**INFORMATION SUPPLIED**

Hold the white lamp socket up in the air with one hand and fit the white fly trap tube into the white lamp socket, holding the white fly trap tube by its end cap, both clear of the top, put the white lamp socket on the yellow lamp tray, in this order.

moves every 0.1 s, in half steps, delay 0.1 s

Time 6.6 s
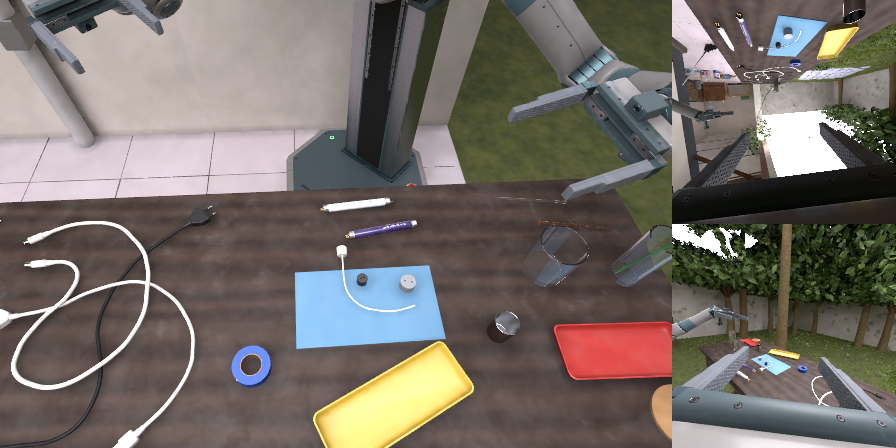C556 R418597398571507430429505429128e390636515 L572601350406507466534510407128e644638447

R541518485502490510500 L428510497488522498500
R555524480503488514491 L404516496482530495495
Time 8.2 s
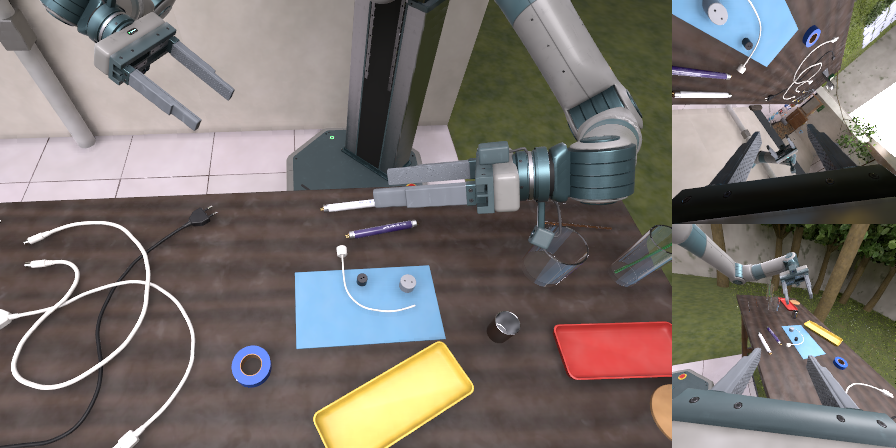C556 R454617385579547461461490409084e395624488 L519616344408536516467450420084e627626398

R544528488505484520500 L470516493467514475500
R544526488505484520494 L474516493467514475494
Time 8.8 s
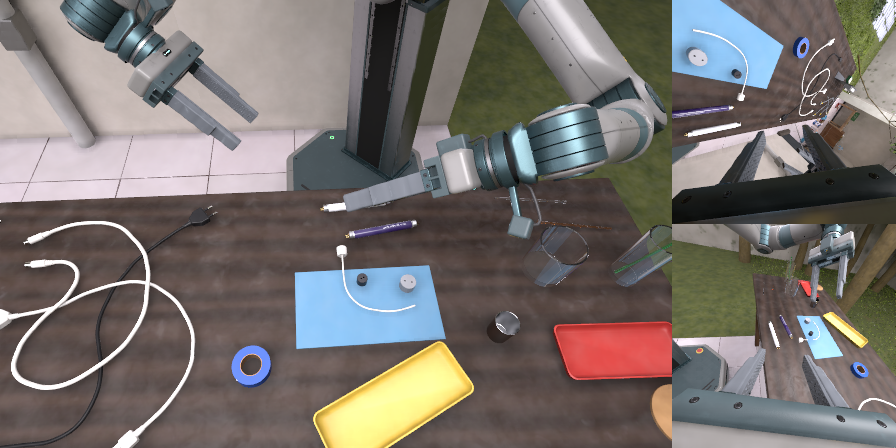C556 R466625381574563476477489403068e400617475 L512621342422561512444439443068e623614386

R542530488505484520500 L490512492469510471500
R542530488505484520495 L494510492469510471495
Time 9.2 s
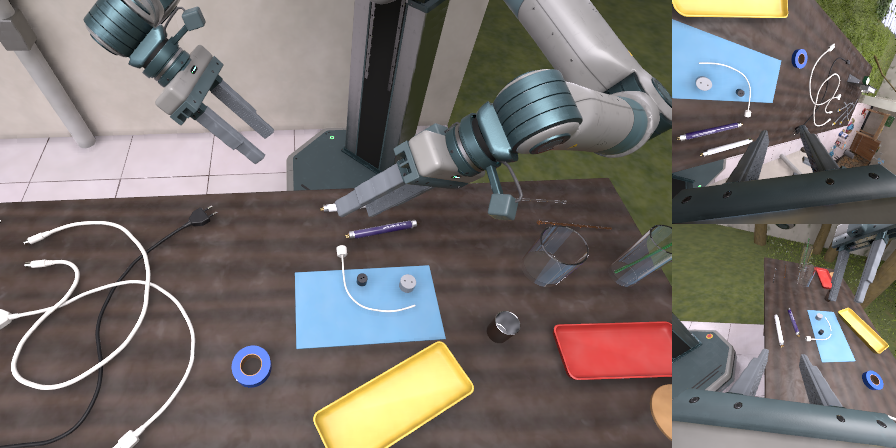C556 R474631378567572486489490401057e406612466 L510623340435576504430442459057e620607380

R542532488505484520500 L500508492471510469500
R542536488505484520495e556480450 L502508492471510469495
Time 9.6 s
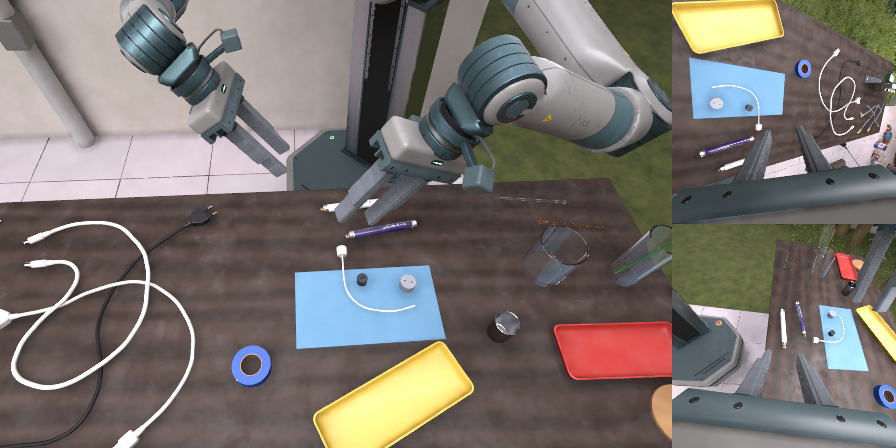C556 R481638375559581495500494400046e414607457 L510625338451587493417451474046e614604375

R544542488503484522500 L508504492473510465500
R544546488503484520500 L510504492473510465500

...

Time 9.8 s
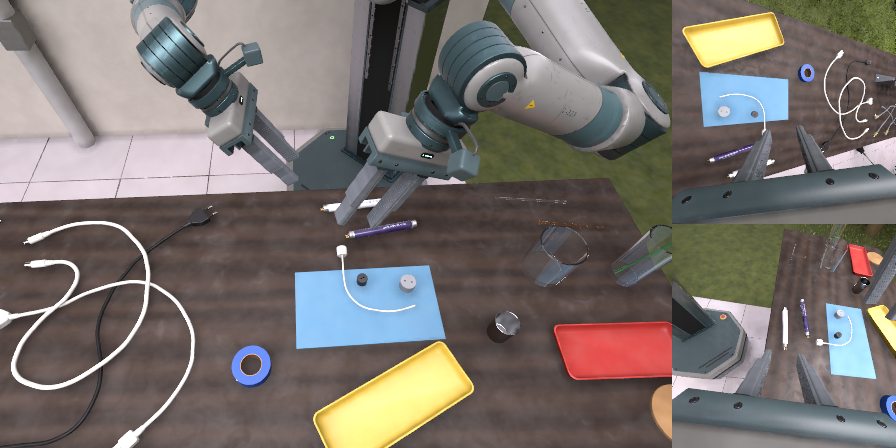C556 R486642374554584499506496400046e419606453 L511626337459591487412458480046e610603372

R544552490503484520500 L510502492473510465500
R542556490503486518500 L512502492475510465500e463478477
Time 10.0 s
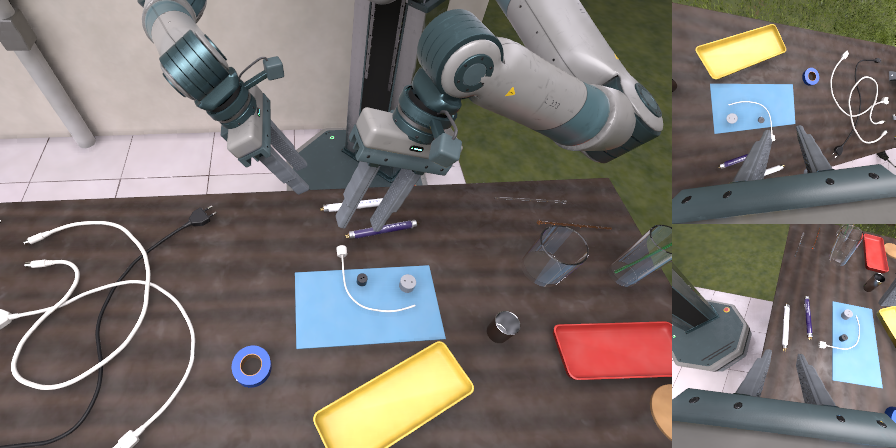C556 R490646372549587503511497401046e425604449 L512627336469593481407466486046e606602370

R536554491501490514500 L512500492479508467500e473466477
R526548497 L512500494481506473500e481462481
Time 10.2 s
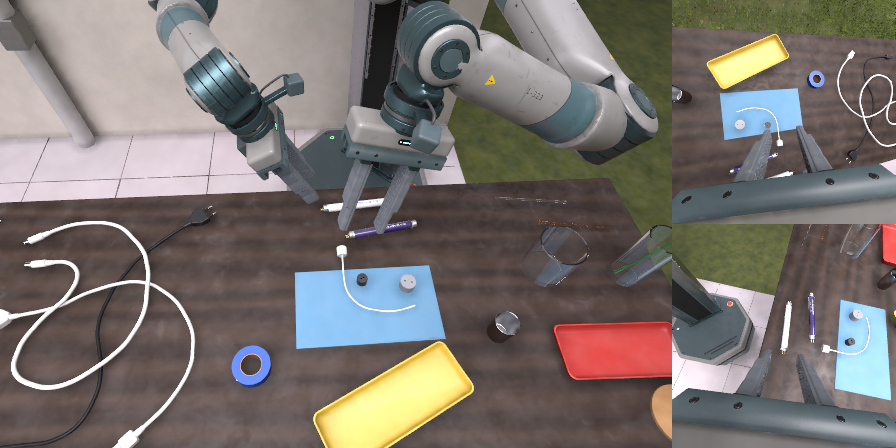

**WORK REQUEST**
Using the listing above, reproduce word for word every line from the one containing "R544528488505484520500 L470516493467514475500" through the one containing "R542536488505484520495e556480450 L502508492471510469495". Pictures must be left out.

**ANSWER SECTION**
R544528488505484520500 L470516493467514475500
R544526488505484520494 L474516493467514475494
Time 8.8 s
C556 R466625381574563476477489403068e400617475 L512621342422561512444439443068e623614386

R542530488505484520500 L490512492469510471500
R542530488505484520495 L494510492469510471495
Time 9.2 s
C556 R474631378567572486489490401057e406612466 L510623340435576504430442459057e620607380

R542532488505484520500 L500508492471510469500
R542536488505484520495e556480450 L502508492471510469495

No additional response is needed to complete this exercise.